5 easy ways to inspire children’s writing for pleasure

Published on: 19 June 2023 Author: Dan Freedman

Author Dan Freedman shares his secrets on how to write a story - and reveals how a teacher helped him to get started.

A photo of Dan Freedman with a group of children, cheering and holding onto books

Inside, I'll always be the kid who doesn't think they're any good at writing. When I was at school, I thought good stories could only be about wizards, witches, aliens and dragons.

However, my mind just didn't work like that. In order to engage with a story, I've always needed to believe it might really happen.

If we had to write a story, I'd be the first to put up my hand and say, "I can't do it. I've got no ideas. I'm rubbish at writing. I don't know what to put down."

I had one good teacher. His name is Mr Hitchcock. He used to say to me, "Dan, you're better than you think you are. Let's just get something down on paper and we'll take it from there. It can be about anything you like."

It was those words let's and we'll that really made a difference to me. It wasn't a case of him giving me a task and me going off in isolation and attempting to do something I didn't feel I was capable of. It sounded more like we were a team. I would say to him, "What? So I can tell you what I'm thinking about doing and you can tell me whether it's any good or not?"

"Yes," he would say, "that's what I'm here for."

Mr Hitchcock will always be my teacher but now he's my friend too. And I still send him the drafts of books that I'm working on because he remains a brilliant and supportive team-mate.

That bit of advice he gave me – just get something down on paper and take it from there – is still the best writing tip I've had. Writing is a process. It's about nurture and honing over time. Once we understand that, once we allow ourselves to just empty our minds in an unfiltered way to kick start the journey... then we might be on to something.

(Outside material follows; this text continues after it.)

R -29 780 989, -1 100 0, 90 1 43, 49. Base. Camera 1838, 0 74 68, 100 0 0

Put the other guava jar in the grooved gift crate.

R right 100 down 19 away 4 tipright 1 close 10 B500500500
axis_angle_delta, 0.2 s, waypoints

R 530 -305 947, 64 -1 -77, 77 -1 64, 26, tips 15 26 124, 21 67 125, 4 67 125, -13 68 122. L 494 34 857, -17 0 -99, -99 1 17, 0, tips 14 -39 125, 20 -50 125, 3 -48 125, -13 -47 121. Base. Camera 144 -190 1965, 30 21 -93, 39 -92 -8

Five top tips to help children get writing

An illustration from the front cover of I Am Lenny Brown - a child holding a blue book up to their face, peering over the top

Illustration: Kajsa Hallström

Mr Hitchcock's tips are part of the simple guidelines I give myself when I'm writing a story. Here they are, in case they can also help any of the young people you work with. And I bet they're better at writing than they think they are.

1. Use your own life experiences

This might sound simple, but it's very important. Use experiences that have happened in your own life. For example, I went to visit a school in East London on the day they had a football match in the school playground between the teachers and the pupils. It was the best atmosphere of any game I've ever seen!

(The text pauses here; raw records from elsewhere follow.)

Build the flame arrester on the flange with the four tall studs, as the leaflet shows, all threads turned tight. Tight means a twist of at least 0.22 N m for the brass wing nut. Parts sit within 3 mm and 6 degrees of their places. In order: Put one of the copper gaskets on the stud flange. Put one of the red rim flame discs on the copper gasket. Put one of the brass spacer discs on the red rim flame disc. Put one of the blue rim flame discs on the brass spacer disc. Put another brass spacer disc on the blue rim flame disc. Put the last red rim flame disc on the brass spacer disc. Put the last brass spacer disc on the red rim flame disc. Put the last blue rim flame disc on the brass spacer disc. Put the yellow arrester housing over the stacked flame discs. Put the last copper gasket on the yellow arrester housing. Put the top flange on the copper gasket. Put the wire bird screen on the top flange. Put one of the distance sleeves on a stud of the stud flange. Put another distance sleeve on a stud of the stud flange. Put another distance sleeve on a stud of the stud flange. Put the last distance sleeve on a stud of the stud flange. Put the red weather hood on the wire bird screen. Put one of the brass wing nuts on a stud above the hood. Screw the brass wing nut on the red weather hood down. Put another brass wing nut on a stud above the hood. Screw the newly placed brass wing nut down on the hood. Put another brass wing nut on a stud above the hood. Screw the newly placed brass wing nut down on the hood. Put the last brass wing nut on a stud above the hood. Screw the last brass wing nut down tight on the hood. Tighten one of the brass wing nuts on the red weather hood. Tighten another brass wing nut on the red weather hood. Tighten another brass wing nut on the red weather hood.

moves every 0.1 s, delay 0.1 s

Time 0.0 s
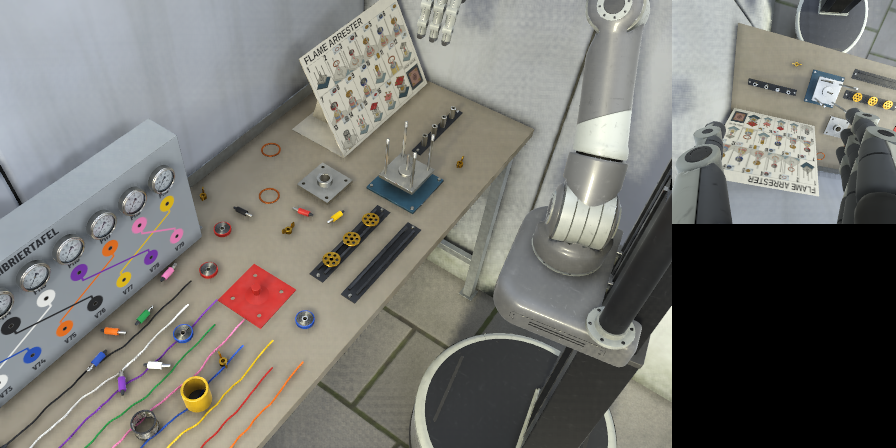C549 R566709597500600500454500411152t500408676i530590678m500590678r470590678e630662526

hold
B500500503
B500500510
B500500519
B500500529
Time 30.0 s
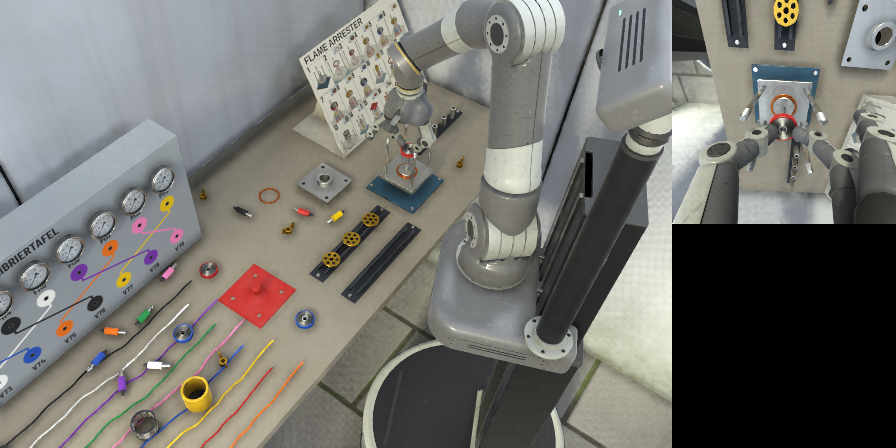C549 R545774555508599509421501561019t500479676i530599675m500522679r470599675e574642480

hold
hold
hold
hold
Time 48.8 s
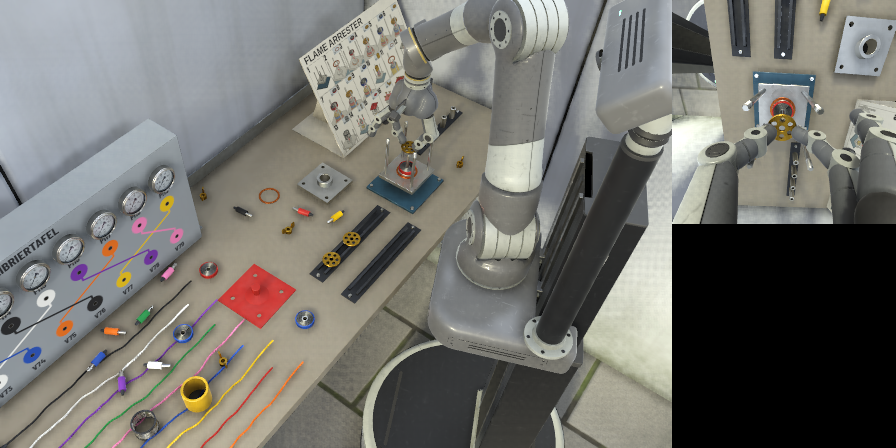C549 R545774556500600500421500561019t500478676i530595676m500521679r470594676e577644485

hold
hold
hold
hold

And, you've guessed it, when I wrote my next book, Jamie Johnson: Skills From Brazil, it was all about Jamie playing in a school match against his teachers. If you use things that have happened in your own life, you're that much more confident about it and your story will flow.

2. Know your characters

Really get to know your characters. Ask them lots of questions. What's their favourite type of pizza? What's their middle name? What's their biggest fear? What do they hope for? What's their biggest embarrassment? What's their biggest secret?

If you know all those facts about your characters, and where they're really coming from, you'll find that they can actually write your story for you. That way, instead of thinking, "What am I going to write next?", you can actually ask, "What would my character say about that? What would they want to do next?" They will guide your story.

3. Don't expect your first try to be perfect

Never think you have to write the perfect story first time round. None of us do. The way we write is not a moment; it's a process. So don't think that you have to create excellence immediately. Start by putting something down on paper, then have a look at it and see if there is anything you can improve. And it goes along like that. Over and over, improving and developing. That is what writing really is.

4. Do you need a plan?

Some writers just sit down and see where the story takes them. I'm not that good! I need a plan. An overall design of a story gives me confidence. When I'm thinking about what will happen, I often see the end of the story first – then it's a case of making sure the rest of the story builds towards that moment. Even if you do have a plan, don't be afraid to change it if you come up with a better idea. You can always change your tactics to make sure you get the right result.

5. Do you care?

Will the reader care about the characters you've created? In my opinion, sentence structure, punctuation, grammar and so on are not really the things that make a great story. They are important tools to ensure people can understand what is being written, but the most important element of a really good story is when the reader cares about what is happening to the characters. If there is no emotion involved, then it's not really a story – more just a collection of information.

So how do we make the reader care? One method is to give our main character a goal and then put lots of obstacles, hurdles and challenges in the way of the character achieving it. That way, hopefully the reader will be supporting the character along the way, which means ... they care.

I am Lenny Brown by Dan Freedman, illustrated by Kajsa Hallström, is out now.